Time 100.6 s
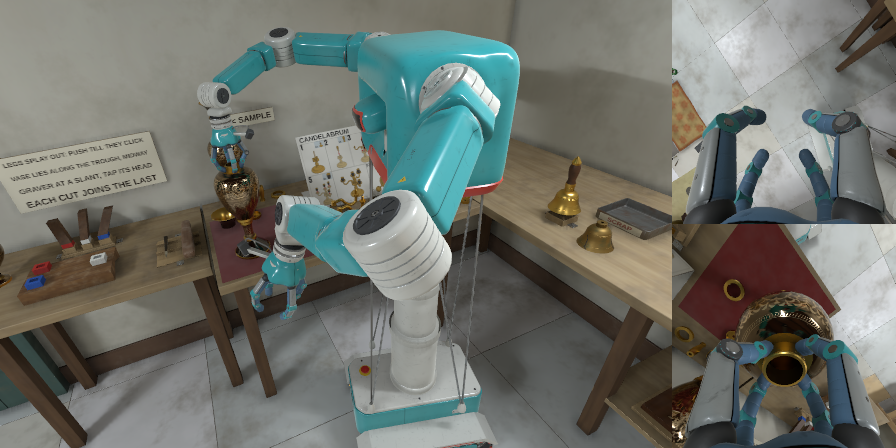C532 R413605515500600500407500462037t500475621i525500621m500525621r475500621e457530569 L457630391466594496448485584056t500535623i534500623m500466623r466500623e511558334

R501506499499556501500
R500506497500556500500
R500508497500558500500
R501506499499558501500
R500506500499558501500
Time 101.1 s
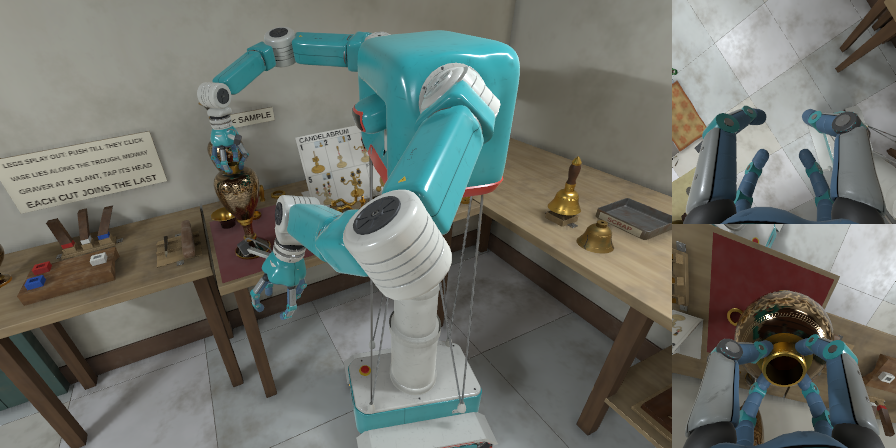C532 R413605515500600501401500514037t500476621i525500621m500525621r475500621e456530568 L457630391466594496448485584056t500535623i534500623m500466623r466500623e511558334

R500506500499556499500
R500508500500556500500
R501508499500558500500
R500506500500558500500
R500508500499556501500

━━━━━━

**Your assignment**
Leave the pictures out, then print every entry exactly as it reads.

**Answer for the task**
Time 100.6 s
C532 R413605515500600500407500462037t500475621i525500621m500525621r475500621e457530569 L457630391466594496448485584056t500535623i534500623m500466623r466500623e511558334

R501506499499556501500
R500506497500556500500
R500508497500558500500
R501506499499558501500
R500506500499558501500
Time 101.1 s
C532 R413605515500600501401500514037t500476621i525500621m500525621r475500621e456530568 L457630391466594496448485584056t500535623i534500623m500466623r466500623e511558334

R500506500499556499500
R500508500500556500500
R501508499500558500500
R500506500500558500500
R500508500499556501500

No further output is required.